Fri Sep 30 13:31:59 UTC 2011

2011/9/30 Kirk McKusick <mckusick at mckusick.com>:
>> Date: Thu, 29 Sep 2011 18:13:34 +0200
>> Subject: Re: Need to force sync(2) before umounting UFS1 filesystems?
>> From: Attilio Rao <attilio at freebsd.org>
>> To: Kirk McKusick <mckusick at mckusick.com>,
>>         Konstantin Belousov <kib at freebsd.org>
>> Cc: Garrett Cooper <yanegomi at gmail.com>, freebsd-fs at freebsd.org,
>>         Xin LI <delphij at freebsd.org>
>>
>> 2011/9/29 Kirk McKusick <mckusick at mckusick.com>:
>>
>> > I am definitely not in a rush on this, so by all means take some time
>> > to look it over. The EBUSY unmount has been in its current state
>> > for several years, so I am fine with taking a few weeks to sort out
>> > the correct solution. Indeed, I am glad that Garrett has volunteered
>> > to do some more serious testing.
>> >
>> > If this general approach is not correct, I can put a hook in for just
>> > UFS so that it can have its historic behavior. As you have noted, the
>> > SU code has a lot of activity that gets done under the protection of
>> > vfs_busy. So it may be the only filesystem for which draining the
>> > vfs_busy lock during unmount is needed.
>>
>> Honestly, my first thought was exactly that -- an option that was
>> forcing the unmount sleep if SU is compiled in the kernel.
>
> The above would solve the problem at hand (NanoBSD builds). But I
> believe that this issue can arise with any filesystem that has
> background behavior such as ZFS and NFS. It is just most evident
> with UFS using SU.
>
>> When you mention 'historical behaviour' you mean the behaviour UFS had
>> even prior the introduction of the 'complete' VFS layer or it was the
>> behaviour unmount(2) was expected to implemented since the beginning?
>
> Synchronous unmount has exisited since at least the UNIX versions
> that I used in the 1970's.
>
>> My guess is that recent SU improvement by you and Jeff may have lead
>> to higher vfs_busy() contention, thus making this behaviour just more
>> visible.
>
> You are correct.
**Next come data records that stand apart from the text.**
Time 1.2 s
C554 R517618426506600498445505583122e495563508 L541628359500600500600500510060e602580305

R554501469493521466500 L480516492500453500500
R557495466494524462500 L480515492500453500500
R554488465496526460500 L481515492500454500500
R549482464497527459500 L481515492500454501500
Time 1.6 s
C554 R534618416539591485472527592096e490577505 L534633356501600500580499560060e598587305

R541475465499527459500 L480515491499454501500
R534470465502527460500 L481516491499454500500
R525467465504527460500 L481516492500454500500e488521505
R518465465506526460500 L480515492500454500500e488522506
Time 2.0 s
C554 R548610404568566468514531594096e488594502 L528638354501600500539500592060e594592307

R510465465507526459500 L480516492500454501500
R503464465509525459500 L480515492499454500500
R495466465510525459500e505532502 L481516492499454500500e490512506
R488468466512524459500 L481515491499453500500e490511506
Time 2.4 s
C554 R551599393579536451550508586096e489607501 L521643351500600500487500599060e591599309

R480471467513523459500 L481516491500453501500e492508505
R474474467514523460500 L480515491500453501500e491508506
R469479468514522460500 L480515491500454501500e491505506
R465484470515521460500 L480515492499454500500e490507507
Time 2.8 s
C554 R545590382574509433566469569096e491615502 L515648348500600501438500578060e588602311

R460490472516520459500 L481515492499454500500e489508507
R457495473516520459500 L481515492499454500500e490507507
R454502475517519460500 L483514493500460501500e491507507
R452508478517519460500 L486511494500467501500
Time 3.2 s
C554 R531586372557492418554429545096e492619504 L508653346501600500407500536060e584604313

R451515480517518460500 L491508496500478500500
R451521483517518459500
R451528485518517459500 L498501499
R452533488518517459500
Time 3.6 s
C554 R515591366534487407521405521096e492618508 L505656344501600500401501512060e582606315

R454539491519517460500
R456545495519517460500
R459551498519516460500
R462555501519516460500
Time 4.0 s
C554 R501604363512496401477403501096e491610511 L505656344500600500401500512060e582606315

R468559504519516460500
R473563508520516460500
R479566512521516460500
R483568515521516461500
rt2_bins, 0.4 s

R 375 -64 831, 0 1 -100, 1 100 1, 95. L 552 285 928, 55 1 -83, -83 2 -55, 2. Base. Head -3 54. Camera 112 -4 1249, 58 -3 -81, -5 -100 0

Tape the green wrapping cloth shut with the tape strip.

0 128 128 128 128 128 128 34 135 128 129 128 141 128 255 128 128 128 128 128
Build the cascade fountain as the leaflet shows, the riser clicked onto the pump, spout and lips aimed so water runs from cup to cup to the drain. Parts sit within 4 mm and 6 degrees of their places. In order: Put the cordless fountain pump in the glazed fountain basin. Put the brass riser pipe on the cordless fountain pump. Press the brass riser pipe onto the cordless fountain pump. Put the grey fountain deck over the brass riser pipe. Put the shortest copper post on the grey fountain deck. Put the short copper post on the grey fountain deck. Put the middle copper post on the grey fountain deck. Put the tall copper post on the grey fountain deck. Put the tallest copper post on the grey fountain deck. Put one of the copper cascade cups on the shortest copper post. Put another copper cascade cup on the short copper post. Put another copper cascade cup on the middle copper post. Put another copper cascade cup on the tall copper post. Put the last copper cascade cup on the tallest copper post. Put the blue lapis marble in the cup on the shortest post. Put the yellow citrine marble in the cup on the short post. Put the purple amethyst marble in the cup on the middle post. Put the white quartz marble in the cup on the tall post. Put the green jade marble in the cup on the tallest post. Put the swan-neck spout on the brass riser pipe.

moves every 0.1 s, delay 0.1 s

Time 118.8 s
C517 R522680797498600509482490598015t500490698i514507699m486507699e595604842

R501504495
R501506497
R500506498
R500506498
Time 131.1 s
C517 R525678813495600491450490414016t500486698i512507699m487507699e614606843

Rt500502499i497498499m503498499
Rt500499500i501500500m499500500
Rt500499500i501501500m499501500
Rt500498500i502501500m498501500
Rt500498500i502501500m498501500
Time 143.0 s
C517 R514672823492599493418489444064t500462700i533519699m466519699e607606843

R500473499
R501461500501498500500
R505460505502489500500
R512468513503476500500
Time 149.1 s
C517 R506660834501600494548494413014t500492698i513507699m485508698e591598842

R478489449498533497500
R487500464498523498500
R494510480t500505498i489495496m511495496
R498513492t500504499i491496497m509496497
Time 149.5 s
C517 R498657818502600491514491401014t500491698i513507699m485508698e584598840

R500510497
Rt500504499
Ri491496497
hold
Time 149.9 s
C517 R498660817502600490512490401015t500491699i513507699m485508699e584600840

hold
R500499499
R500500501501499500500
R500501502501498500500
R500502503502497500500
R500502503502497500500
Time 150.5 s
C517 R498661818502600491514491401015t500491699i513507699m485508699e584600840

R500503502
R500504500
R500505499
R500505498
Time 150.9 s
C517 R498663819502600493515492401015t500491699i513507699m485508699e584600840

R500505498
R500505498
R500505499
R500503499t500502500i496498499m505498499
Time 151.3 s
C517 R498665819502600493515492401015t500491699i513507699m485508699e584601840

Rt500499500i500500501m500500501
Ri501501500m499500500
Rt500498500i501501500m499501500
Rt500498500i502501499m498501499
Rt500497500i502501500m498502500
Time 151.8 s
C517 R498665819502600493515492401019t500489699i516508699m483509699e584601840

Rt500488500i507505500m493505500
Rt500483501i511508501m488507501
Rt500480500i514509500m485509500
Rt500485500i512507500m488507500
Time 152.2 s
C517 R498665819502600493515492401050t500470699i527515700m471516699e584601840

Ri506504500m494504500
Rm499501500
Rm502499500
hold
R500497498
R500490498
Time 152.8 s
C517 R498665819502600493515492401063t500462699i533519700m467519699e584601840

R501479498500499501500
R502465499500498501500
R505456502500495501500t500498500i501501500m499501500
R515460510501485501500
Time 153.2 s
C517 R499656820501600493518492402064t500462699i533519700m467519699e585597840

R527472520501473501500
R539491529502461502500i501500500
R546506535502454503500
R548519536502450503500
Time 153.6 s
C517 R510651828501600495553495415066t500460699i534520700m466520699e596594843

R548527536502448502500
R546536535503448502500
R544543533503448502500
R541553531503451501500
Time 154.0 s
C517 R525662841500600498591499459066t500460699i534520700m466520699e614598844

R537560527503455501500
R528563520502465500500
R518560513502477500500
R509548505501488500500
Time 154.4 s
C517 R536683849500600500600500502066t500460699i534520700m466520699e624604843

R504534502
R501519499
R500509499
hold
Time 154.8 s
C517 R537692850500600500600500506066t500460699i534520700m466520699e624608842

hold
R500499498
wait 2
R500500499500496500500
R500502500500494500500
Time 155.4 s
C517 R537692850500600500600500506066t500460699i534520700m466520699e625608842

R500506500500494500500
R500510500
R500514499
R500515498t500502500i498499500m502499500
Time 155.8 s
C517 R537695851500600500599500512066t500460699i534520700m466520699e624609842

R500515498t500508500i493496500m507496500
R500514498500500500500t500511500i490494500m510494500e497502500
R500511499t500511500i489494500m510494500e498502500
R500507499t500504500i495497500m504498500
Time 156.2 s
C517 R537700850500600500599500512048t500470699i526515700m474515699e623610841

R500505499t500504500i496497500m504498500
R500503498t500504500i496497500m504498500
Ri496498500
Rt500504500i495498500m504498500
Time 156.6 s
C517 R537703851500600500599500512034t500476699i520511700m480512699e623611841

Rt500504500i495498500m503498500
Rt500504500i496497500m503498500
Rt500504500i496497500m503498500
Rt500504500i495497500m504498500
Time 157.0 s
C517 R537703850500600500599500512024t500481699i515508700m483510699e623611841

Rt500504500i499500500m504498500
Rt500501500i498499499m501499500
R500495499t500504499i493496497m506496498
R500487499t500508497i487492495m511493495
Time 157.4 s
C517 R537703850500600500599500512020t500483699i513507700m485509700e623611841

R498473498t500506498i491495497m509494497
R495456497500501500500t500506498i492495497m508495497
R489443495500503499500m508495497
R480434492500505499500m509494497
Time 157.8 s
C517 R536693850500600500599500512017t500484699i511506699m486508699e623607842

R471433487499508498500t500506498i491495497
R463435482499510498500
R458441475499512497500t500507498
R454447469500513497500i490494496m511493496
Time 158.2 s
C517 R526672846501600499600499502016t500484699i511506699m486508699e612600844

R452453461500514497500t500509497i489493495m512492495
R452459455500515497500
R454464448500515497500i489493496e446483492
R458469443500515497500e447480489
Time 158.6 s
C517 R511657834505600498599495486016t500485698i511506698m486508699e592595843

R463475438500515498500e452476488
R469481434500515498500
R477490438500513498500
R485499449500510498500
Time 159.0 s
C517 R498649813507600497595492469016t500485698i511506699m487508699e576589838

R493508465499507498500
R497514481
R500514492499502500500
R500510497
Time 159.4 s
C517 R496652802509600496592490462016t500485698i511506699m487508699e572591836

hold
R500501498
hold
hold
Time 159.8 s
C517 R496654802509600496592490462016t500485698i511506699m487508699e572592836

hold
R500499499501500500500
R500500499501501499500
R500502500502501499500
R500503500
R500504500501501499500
SU has a lot of background activity. And as memories
> have grown bigger, the backlog has been able to get bigger and hence
> more noticable. On a busy system I have measured over fourty calls to
> "sync; sleep 1; umount" before the filesystem would finally unmount
> successfully.
>
>> BTW, I'm afraid the forced unmount case may have a possible deadlock.
>>
>> thread1 is doing whatever codepath it wants and thread2 is doing
>> unmount (forced right now):
>>
>> thread1::vfs_busy()
>> thread2::lock coveredvnode
>> thread1::contests coveredvnode
>> thread2::sleep because of thread1 vfs_busy
>
> I agree that the above deadlock is possible. See suggested solution below.
>
>> I think this deadlock was actually possible even with the old code, it
>> was just a LOR between a vnode lock and mount lock.
>
> Yes, this is a long-standing issue.
>
>> I'm not sure if there was any invariant I discussed with Kostik in the
>> past, preventing one way or another I'm forgetting about, but it seems
>> a possible deadlock to me.
>>
>> If you see this issue I'll make a patch for it.
>>
>> Attilio
>
> Here is my proposed fix. It does the unroll originally found in the
> non-FORCE case before sleeping waiting for the vfs_busy to clear.
> Is it acceptable to hold the mount mutex while calling VOP_UNLOCK?
> If not, then it needs to be released before the unlock, reacquired
> afterwards, and the check to see if the sleep is needed redone.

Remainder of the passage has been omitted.